Rethinking Cornbread by Erika Bruce from Cook’s Illustrated, Jan&February 2005, pages 10-11.
8 Tablespoons (1 stick) unsalted butter, melted and cooled slightly.
1 ½ cups (7 ½ ounces) unbleached all-purpose flour
1 cup (5 ½ ounces) Quaker Yellow Cornmeal
2 tesp baking powder
¼ tesp baking soda
¾ tesp salt
¼ cup (1 ¾ ounces) packed light brown sugar
¾ cup (3 ½ ounces) frozen corn kernels, thawed
1 cup buttermilk
2 large eggs
1 pat butter
Preheat oven to 400F, and while preheating, place a clean 9 inch pan in oven to warm.
Combine dry ingredients in a large bowl. Process corn, brown sugar and eggs in food processor. Add buttermilk and wet ingredients to dry. Mix. Add cooled butter and mix gently. With an oven-mitt(!) remove hot pan from oven and hold slightly sideways, put the pat of butter on the side wall of the pan, and twist your wrist around to make it slide along the walls. Continue to move the pat of melting butter around to cover the bottom of the pan too. Set the pan down. Pour batter into pan and bake 25-35 minutes or until toothpick inserted at center comes out clean. Cool in pan 5-10 minutes, invert onto rack and cool another 10 minutes.

Sounds like that Cook’s Illustrated recipe is not what the OP is interested in.

(I don’t care to have sweetstuffs in my cornbread either.)

I’m going to bump hoping Hazle Weatherfield will drop back in with her recipe.

Certainly, but it will be Tuesday before I go back to the apartment. I’ll post it as soon as I can get my hands on it. It is SO good!

Actually, I just had that tonight and it was really, surprisingly GOOD.

A little bit sweeter than I prefer, but I like sweet cornbread anyway. Crispy texture on the outside, fluffy inside. I was pleasantly surprised.

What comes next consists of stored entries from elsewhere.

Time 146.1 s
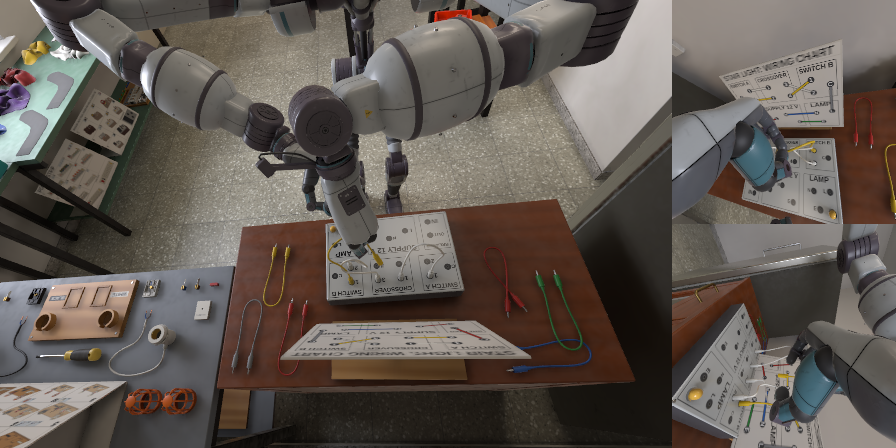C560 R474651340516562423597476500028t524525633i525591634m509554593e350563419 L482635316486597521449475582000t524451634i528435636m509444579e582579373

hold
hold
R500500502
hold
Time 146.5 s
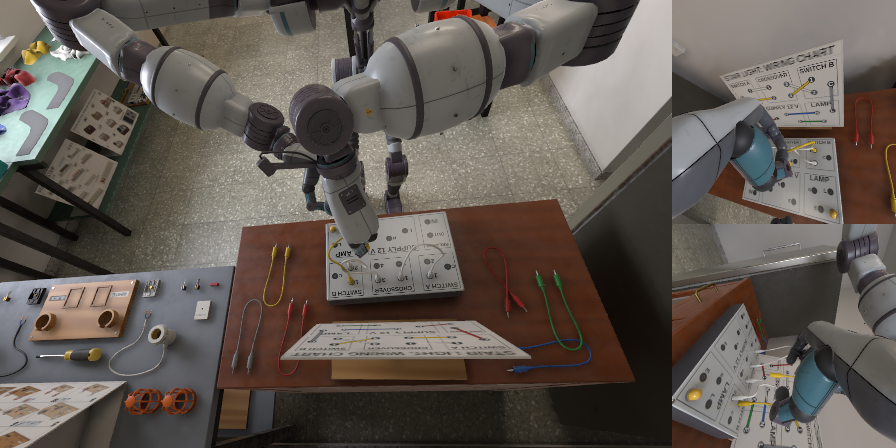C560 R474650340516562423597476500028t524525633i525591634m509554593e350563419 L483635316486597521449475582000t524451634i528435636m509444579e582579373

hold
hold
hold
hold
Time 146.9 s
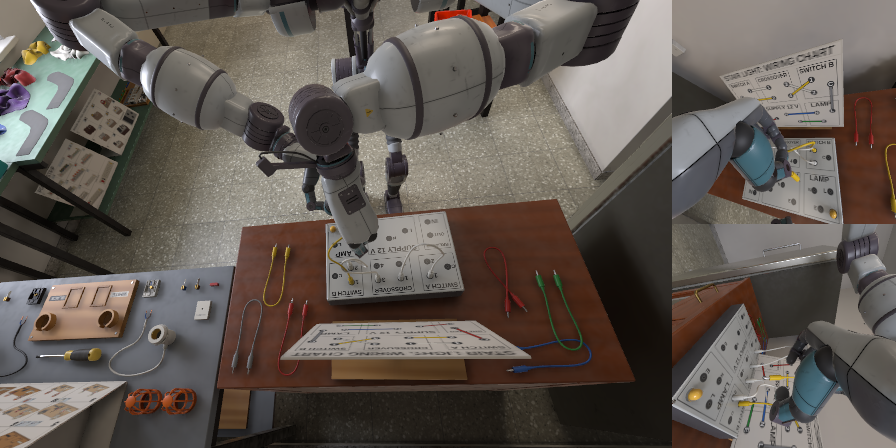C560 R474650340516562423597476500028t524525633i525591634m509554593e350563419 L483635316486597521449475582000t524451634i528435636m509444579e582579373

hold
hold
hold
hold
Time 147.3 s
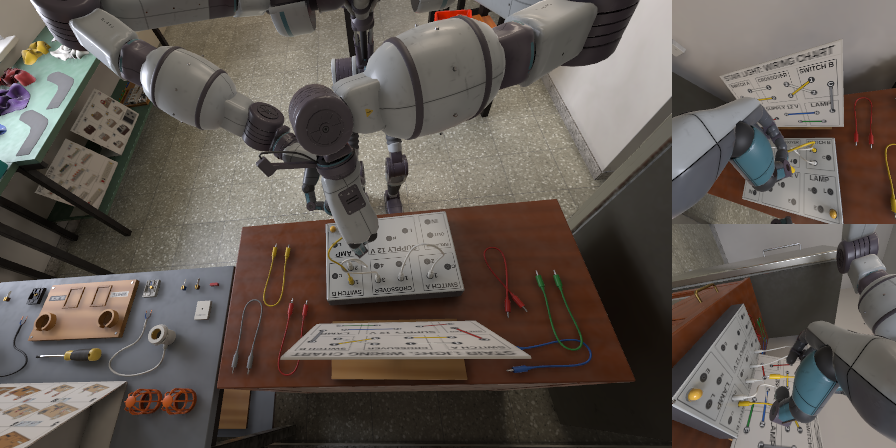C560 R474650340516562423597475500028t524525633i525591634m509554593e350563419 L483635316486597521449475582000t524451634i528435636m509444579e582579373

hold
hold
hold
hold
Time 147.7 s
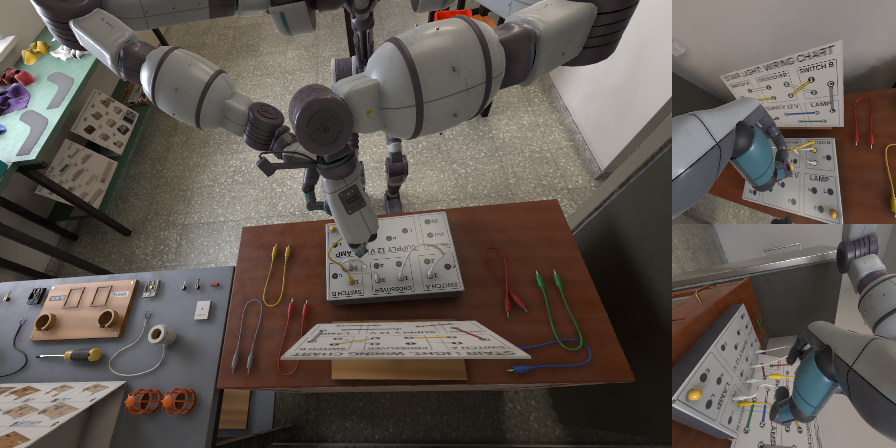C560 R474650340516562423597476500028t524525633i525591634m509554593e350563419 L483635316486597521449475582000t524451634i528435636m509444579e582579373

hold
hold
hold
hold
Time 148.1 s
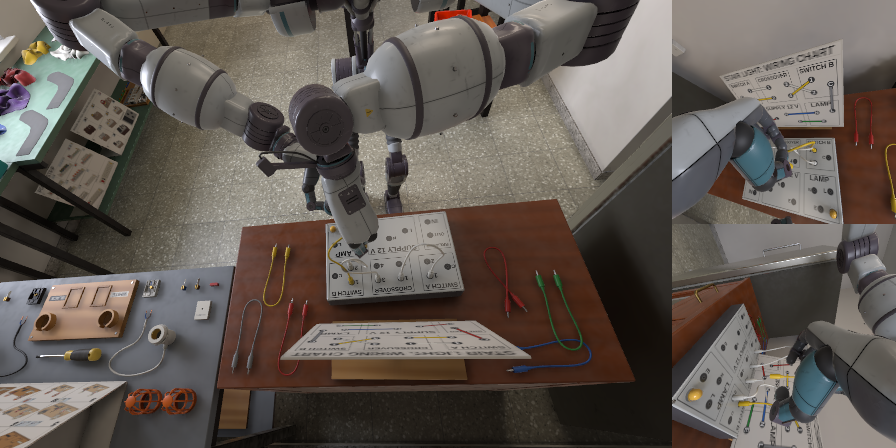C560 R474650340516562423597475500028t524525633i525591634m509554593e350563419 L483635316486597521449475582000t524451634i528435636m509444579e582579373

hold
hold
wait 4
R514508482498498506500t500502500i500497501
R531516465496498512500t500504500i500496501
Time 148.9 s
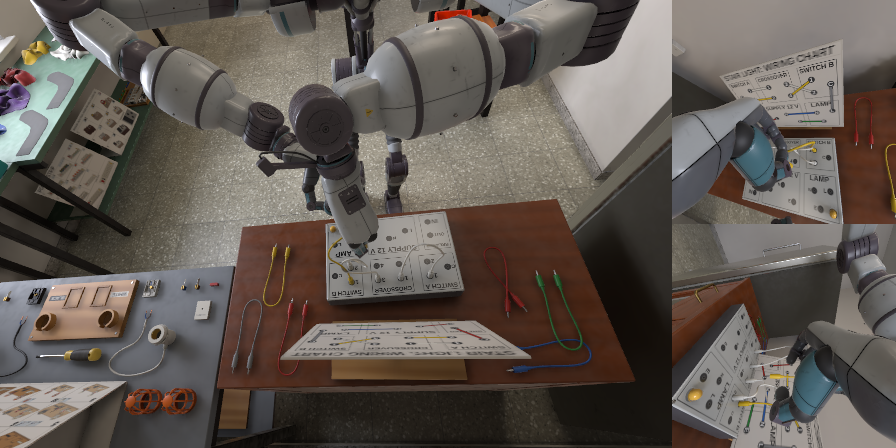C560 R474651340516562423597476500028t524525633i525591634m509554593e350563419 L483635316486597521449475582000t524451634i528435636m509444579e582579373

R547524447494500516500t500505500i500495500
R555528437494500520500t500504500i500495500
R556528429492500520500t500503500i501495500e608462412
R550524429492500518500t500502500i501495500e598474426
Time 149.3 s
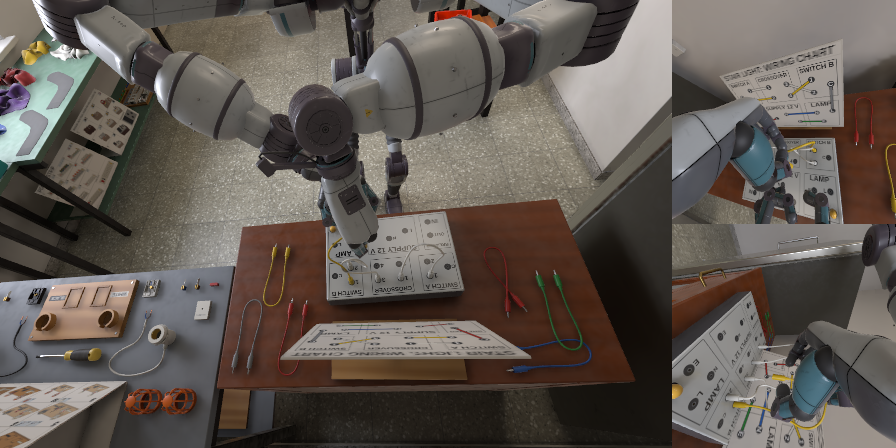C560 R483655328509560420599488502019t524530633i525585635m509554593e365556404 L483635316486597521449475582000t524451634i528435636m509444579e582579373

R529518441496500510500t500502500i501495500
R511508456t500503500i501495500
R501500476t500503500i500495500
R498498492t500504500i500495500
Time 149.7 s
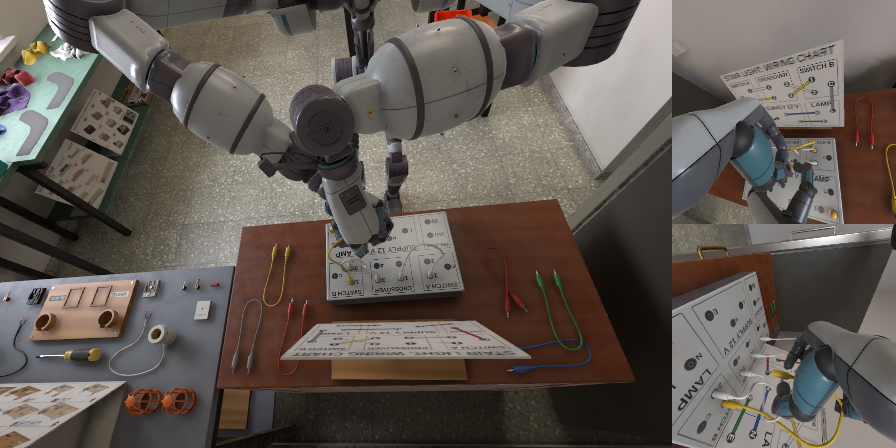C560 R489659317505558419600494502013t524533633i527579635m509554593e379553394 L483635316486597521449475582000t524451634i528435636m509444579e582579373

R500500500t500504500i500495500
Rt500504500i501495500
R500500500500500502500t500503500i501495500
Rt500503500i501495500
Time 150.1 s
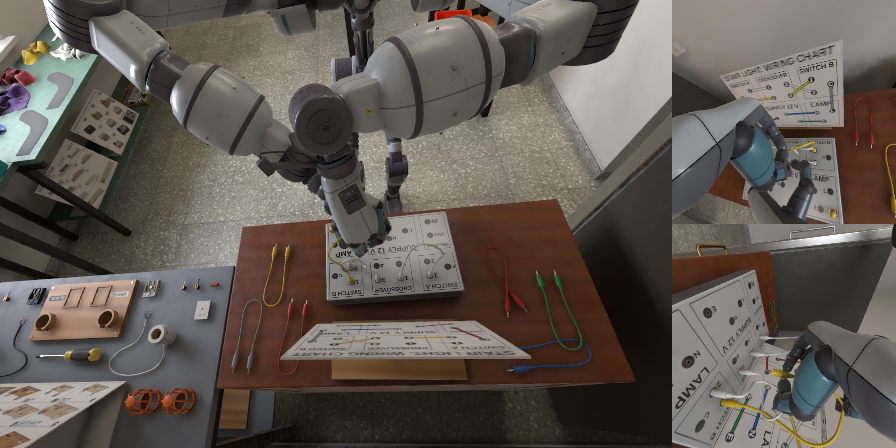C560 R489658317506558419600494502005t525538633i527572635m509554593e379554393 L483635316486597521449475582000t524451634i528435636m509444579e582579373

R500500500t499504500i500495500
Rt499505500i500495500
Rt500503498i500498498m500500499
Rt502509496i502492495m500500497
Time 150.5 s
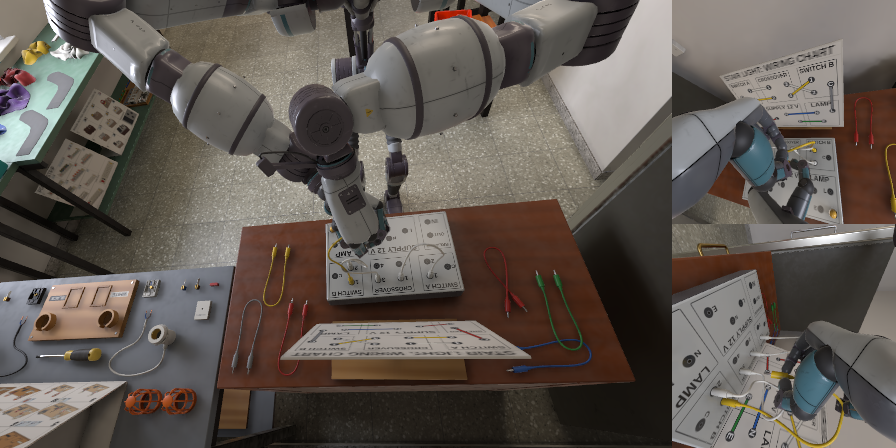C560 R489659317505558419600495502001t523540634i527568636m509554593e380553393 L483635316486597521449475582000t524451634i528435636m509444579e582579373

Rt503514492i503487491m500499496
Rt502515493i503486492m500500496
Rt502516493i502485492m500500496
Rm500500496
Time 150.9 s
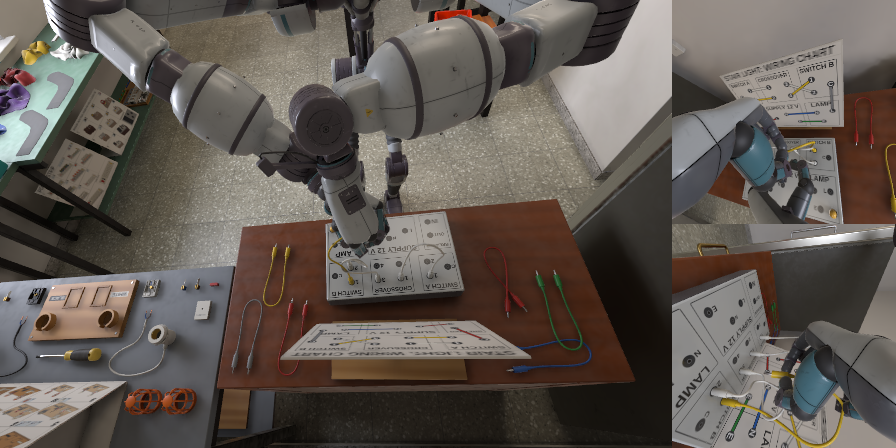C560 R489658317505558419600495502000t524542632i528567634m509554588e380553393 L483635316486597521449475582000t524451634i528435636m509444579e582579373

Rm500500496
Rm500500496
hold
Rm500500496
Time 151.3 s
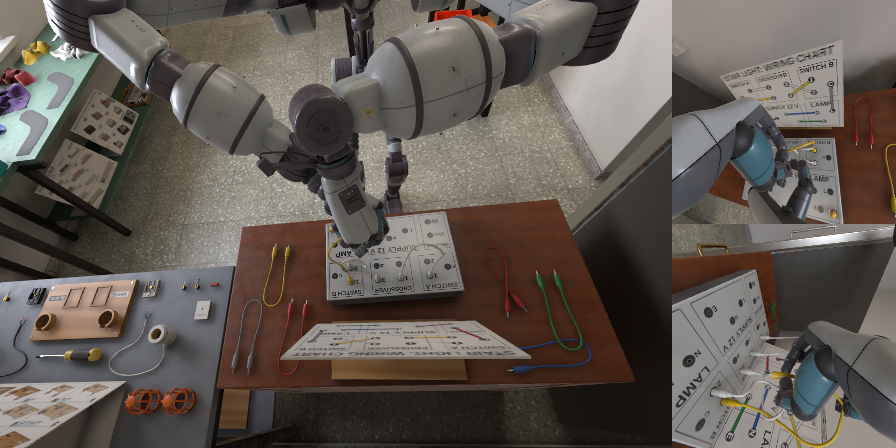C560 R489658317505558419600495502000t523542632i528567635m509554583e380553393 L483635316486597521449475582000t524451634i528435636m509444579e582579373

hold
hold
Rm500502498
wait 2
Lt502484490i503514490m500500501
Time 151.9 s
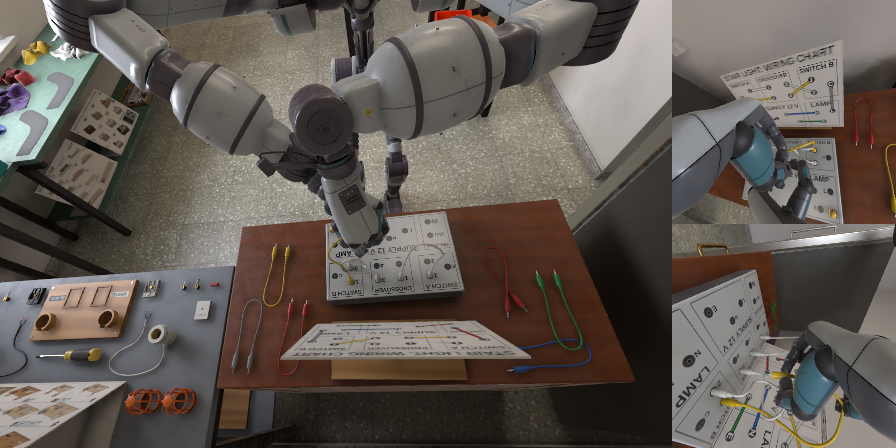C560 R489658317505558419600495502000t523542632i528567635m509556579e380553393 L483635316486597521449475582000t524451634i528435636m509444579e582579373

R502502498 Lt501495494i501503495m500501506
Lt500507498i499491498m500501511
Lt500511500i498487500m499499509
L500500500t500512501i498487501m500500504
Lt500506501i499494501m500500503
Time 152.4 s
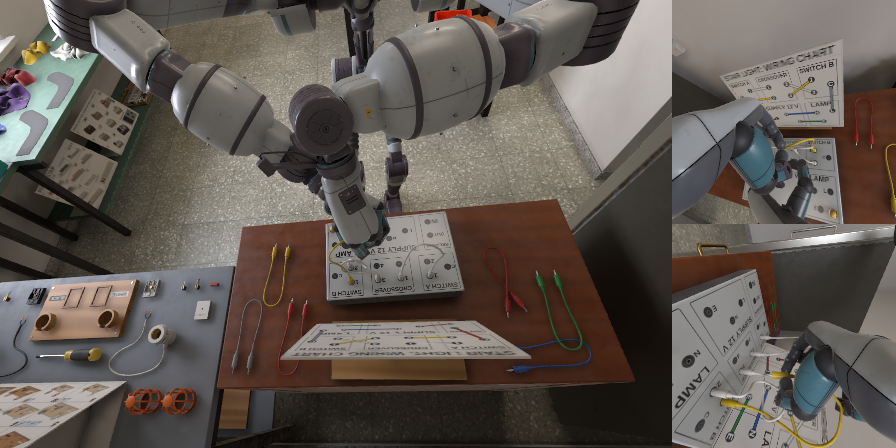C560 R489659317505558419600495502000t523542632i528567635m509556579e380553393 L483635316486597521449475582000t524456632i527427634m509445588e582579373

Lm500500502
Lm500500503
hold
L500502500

This is my recipe from the Aunt Jemima Corn Meal package. I’ve had it memorized since I was 12 years old, 38 years ago. :eek:

Preheat oven to 425°

1 tbs shortening
1 cup yellow corn meal
1 cup flour
1/4 cup sugar (leave it out if you don’t like it sweet)
4 tsp baking powder
1 tsp salt
1 cup milk
1 egg

Place pan with shortening (preferably a cast iron skillet) in cold oven while preheating.

Mix dry ingredients together. Add milk and egg. Stir until combined. Pour into hot skillet, and bake for 20 minutes, until golden brown on top.

I like it sweet though. Sue me. :smiley:

Damn, you beat me to the punch.
My mom used to say “I add a little sugar to Jiffy Cornbread to make it taste a little sweeter!” :eek::eek::eek::eek:

…although, it DID taste pretty good!

Erp… no, that’s not the same recipe. That’s something from the magazine. I’m talking about the recipe that is in the Cook’s Illustrated book “The Best Recipe” - it’s got, I think, 2 or 3 teaspoons of white sugar.

I’ll have to post it, it’s absolutely perfect.